The Company issued 3,100,000 Units at a price of
CAD$0.05, for gross proceeds of
CAD$155,000. The Units comprised: (i) one common share in the
capital of the Company ("Common Share"), and (ii) one
transferable share purchase warrant entitling the holder
thereof to acquire one Common Share at a price of CAD$0.075 ("Warrant") per share (collectively
the "Warrants"). The rights under the Warrants will last for a
period of 12 months following the closing date.
The Private Placement remains subject to TSX
Venture Exchange final acceptance.
Horizon paid a finder's fee to PI Financial Corp.

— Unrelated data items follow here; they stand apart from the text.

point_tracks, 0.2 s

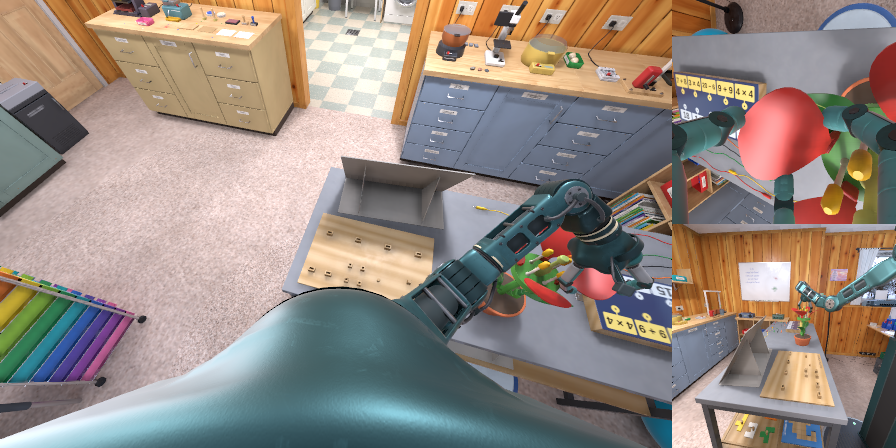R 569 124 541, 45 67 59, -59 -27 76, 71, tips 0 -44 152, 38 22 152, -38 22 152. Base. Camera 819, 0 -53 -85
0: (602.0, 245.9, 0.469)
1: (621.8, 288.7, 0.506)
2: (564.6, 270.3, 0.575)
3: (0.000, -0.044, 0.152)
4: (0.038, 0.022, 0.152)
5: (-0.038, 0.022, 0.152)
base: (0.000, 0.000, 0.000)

of $1,050 cash and broker warrants to
acquire 21,000 Common Shares at a price of 0.075 per Share for a
period of 12 months from closing.
Insider Participation
Insiders participated in the placement for a
total of approximately CAD$40,000. A portion of the Private
Placement constituted a related party transaction within the
meaning of TSX Venture Exchange Policy 5.9 and Multilateral
Instrument 61-101 ("MI 61-101") as an insider of the Company
subscribed for an aggregate of 62,500 Units pursuant to the
Private Placement. The Company is relying on the exemptions from
the valuation and minority shareholder approval requirements of MI
61-101 contained in sections 5.5(b) and 5.7(1)(a) of MI 61- 101,
as the fair market value of the participation in the Private
Placement by the insider does not exceed 25% of the market
capitalization of the Company, as determined in accordance with MI
61-101. The Company did not file a material change report in
respect of the related party transaction at least 21 days before
the closing of the Private Placement, which the Company deems
reasonable in the circumstances in order to complete the Private
Placement in an expeditious manner.
All securities issued in connection with the
Private Placement will not be able to be traded in Canada, or through the facilities of the TSX
Venture Exchange, for a period of four months and one day from
the date of closing.
The TSX Venture Exchange Inc. has neither
approved nor disapproved the contents of this news
release.
Certain information in this press release
may contain forward-looking statements. This information is based
on current expectations that are subject to significant risks and
uncertainties that are difficult to predict. Actual results might
differ materially from results suggested in any forward-looking
statements. The Company assumes no obligation to update the
forward-looking statements, or to update the reasons why actual
results could differ from those reflected in the forward
looking-statements unless and until required by securities laws
applicable to the Company. Additional information identifying risks
and uncertainties is contained in the Company's filings with the
Canadian securities regulators, which filings are available at
www.sedar.com.
Neither the TSX-V nor its Regulation
Services Provider (as that term is defined in policies of the TSXV)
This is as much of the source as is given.